Test results under asymmetric loss. This figure reports results (p-values) of Diebold-Mariano tests for alternative shapes of the loss function. The null hypothesis is that the accuracy of forecasts extracted from of a model that does not feature ESQOI as a predictor is equal to the accuracy of forecast computed by means a model that uses ESQOI as a predictor. The alternative hypothesis is that the latter forecasts are more accurate than the former. The p-values are based on robust standard errors

The results that we summarize in Fig. 2 show that the results given in Table 3 for the special case of a symmetric loss function in general extend to an asymmetric loss function. We observe significant test results mainly for the short rolling-estimation windows and the three longer forecast horizons. Exceptions arise in some cases when the asymmetry parameter approaches the lower and/or upper boundary of its domain.

As a robustness check, we summarize in Table 4 results for the Clark-West and M-DM tests (squared error loss) that we obtain when we forecast the square root of realized volatility.

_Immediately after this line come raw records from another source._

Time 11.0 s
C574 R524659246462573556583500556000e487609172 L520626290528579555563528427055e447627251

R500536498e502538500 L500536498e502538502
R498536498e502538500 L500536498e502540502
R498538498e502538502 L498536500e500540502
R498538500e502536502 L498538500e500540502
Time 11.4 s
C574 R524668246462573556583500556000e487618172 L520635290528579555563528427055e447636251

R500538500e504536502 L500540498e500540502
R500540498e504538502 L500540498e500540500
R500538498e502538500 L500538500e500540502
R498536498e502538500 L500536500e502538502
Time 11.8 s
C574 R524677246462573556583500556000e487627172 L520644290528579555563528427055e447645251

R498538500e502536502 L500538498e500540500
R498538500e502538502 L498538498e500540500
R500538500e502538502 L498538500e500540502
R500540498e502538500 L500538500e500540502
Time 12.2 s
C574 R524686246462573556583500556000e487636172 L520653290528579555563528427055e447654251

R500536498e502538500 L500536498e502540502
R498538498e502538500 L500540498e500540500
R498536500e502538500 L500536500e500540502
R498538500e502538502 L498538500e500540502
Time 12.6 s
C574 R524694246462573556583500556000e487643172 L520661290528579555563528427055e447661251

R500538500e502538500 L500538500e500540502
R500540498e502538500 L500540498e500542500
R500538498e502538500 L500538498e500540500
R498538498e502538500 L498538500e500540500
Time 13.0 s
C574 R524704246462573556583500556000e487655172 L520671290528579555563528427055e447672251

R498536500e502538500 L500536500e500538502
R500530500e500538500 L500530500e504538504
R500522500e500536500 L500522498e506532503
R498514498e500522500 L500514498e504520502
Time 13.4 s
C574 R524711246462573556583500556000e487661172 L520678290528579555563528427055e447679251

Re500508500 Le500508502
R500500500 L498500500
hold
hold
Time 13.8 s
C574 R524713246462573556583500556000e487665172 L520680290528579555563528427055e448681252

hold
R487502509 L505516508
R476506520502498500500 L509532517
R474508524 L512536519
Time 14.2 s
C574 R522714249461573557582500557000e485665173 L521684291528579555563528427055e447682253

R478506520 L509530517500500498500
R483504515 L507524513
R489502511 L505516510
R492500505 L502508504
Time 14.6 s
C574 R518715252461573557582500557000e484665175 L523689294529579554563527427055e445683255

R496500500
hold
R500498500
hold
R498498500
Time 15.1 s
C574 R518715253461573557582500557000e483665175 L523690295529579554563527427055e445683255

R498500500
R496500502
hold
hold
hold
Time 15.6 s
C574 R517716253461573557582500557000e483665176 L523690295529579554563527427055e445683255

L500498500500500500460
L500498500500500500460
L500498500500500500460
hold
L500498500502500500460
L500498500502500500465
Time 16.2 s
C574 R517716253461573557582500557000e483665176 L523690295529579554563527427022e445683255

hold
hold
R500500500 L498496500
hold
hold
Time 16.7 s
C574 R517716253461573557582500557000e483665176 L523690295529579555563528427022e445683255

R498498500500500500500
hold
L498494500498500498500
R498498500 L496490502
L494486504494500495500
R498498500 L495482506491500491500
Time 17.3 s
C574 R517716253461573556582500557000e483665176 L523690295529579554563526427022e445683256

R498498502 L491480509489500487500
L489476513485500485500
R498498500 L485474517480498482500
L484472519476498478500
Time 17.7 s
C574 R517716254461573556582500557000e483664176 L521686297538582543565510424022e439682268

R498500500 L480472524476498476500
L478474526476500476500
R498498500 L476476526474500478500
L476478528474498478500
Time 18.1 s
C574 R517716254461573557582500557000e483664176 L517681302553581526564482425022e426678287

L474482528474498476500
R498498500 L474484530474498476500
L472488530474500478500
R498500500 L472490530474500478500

Such a nonlinear transformation mitigates the effect of the large outburst of realized volatility at the end of the sample period. The results of this robustness check corroborate that EQSOI significantly contributes to predictive accuracy in case of the three longest forecast horizons and the two and three shortest rolling-estimation windows. For the Clark-West test, we further observe that the test results are also significant for a forecast horizon of 3 months, further strengthening the claim that EQSOI has predictive value for the realized oil-price volatility.

Table 4 Test Results for RV0.5

5 Conclusion

In recent literature, researchers have reported evidence that ENSO has in-sample predictive value for oil-price volatility. Because in-sample predictability does not necessarily translate into out-of-sample gains, we have extended this line of research by forecasting monthly realized oil-price volatility based on an extended HAR-RV model that incorporates the role of the ENSO, as captured by the Equatorial Southern Oscillation Index (EQSOI). Based on the period covering 1986 January to 2020 December and studying various rolling-estimation windows and forecast horizons, we find that the EQSOI has predictive value for subsequent realized oil-price volatility. The predictive value of the EQSOI data is concentrated at forecast horizons from 2 to 4 years and for rolling-estimation windows of length 4 to 6 years. We have shown that this result holds not only when we consider standard tests of out-of-sample predictability, but also when we study an asymmetric loss function.

Our results can be used by policymakers to obtain information on the future path of oil-price volatility due to changes in climate patterns. This knowledge, in turn, may be useful to anticipate economic activity, given that oil-price movements are known to lead business cycles. Our results, therefore, may help policymakers to make appropriate policy choices in the wake of changing climate patterns and the resulting oil-price movements. Moreover, with volatility being a key input in portfolio decisions, the forecastability of oil-price volatility due to ENSO may be of vital importance to oil investors.

Future research can build on the results we have documented in this research to consider the volatility of non-energy commodities (such as agricultural commodities) given previous evidence on their price sensitivity to weather variability.